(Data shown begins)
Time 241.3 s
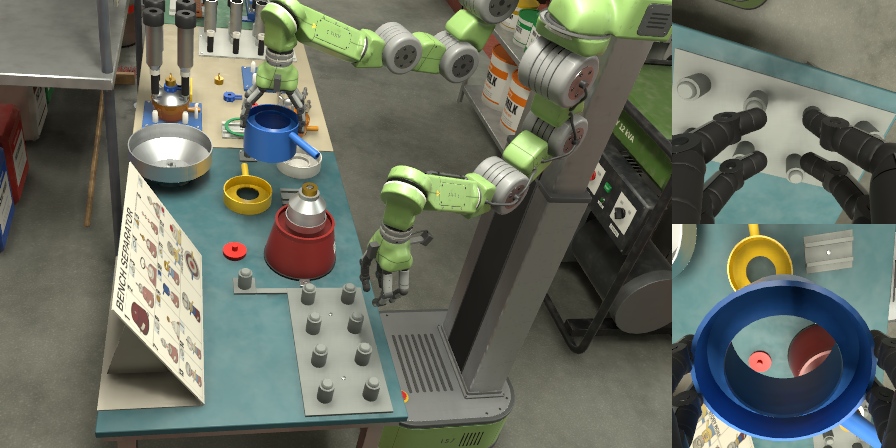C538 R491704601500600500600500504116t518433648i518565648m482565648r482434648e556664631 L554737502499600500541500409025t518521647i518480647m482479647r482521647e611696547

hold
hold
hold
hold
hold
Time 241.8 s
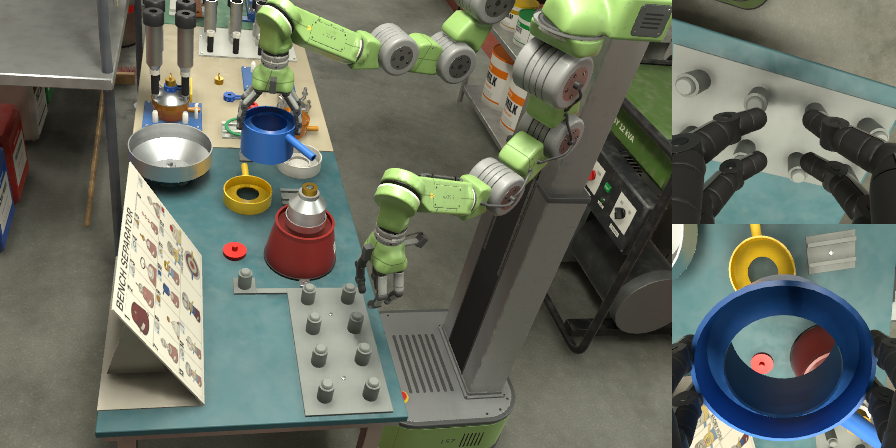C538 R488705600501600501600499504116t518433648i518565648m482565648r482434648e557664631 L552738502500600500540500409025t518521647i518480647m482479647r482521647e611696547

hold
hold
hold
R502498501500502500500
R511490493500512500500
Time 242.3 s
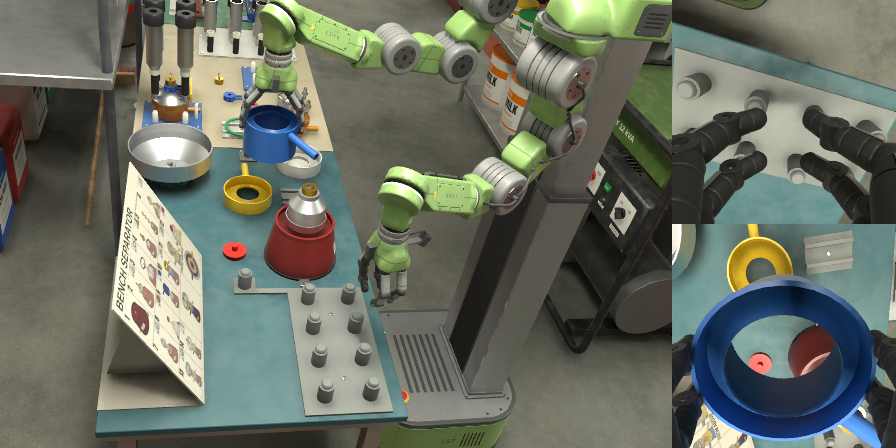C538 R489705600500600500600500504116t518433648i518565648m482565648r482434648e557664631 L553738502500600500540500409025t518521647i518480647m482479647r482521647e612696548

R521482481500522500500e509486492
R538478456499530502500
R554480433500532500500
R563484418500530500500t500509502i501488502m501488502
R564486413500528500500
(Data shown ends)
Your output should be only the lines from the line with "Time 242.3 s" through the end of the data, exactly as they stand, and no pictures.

Time 242.3 s
C538 R489705600500600500600500504116t518433648i518565648m482565648r482434648e557664631 L553738502500600500540500409025t518521647i518480647m482479647r482521647e612696548

R521482481500522500500e509486492
R538478456499530502500
R554480433500532500500
R563484418500530500500t500509502i501488502m501488502
R564486413500528500500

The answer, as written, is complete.